I have SO MANY BOOKS! Seriously, there is no shortage of diverse books in my home, but I do have a few lined up that I want to read very soon.

  • Yoon Ha Lee – Ninefox Gambit
    I’m already reading this and as much as the beginning tried to break my brain, I am completely in love with it now and can’t wait to find out how the story continues. If you start reading this, please don’t give up. Push through the first chapters and you will be rewarded!
  • S. Jae-Jones – Wintersong
    I am not sure if I will finish this book. I read half of it and it’s a huge disappointment. A whiny heroine who wallows in self-pity, a bland “romance”, and no plot to speak of. Maybe I’ll write something even if I DNF this book… we’ll see. For now, it’s on hiatus.
  • Heidi Heilig – The Girl From Everywhere
    This book just sounds soooo good. Time travel, maps, a biracial protagonist, a romance, and ships! Plus, the sequel is out already (I think), so if I love it I won’t have to wait for the next book.
  • N. K. Jemisin – The Obelisk Gate
    I actually saved this book up because I know it will ruin any book that is unfortunate enough to follow it. Jemisin is a phenomenal writer and this world is her most complex and ambitious yet. The cast ist effortlessly diverse and Jemisin’s writing is always stunning.
  • Rhoda Belleza – Empress of a Thousand Skies
    I’m a bit on the fence about this but people have said it has lots of diverse characters and a fast-moving plot. So I hope this book leaves away all the YA tropes and delivers an exciting space adventure.
  • Madeline Miller – The Song of Achilles
    I’ve wanted to read this for ages but somehow, every time I choose a new book to read this one slips my mind. Must remember this time.

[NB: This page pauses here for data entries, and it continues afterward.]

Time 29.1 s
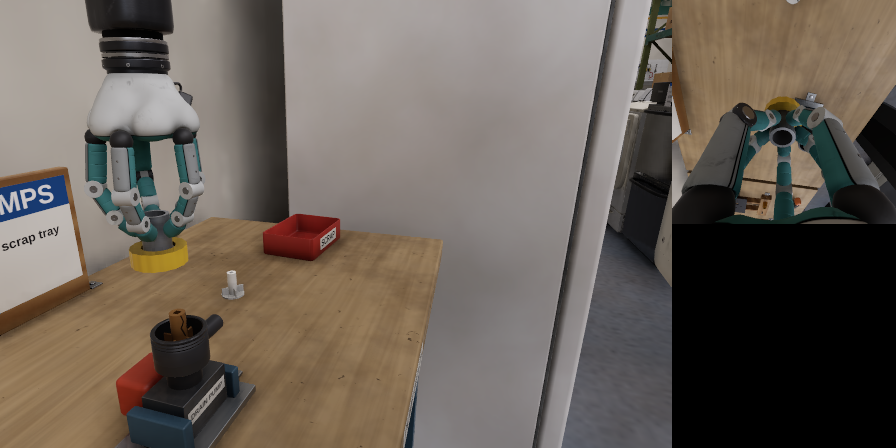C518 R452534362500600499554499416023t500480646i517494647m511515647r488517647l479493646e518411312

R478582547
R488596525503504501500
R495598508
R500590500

  • Jaida Jones and Danielle Bennett – Dragon Soul
    I love this series so much! The first book told (among other plot lines) a beautiful romance between two very different men, and all the characters are superb. Can’t wait to continue reading about this world of steampunk dragons, and the crazy people who fly them.
  • Caitlín R. Kiernan – Agents of Dreamland
    I love everything Kiernan writes and most things Tor.com publishes, so this is a book that is practically a guaranteed hit.
  • Ann Leckie – Ancillary Sword
    I am SO behind on this series. The first book was my favorite the year it came out but then I never caught up with the sequels. It’s time to rectify that situation! If you don’t know this series, it’s about a former space ship AI, now existing in one human body, who uses all-female pronouns because it’s an AI and doesn’t know or care about gender. Also, it’s a super exciting space adventure with amazing characters.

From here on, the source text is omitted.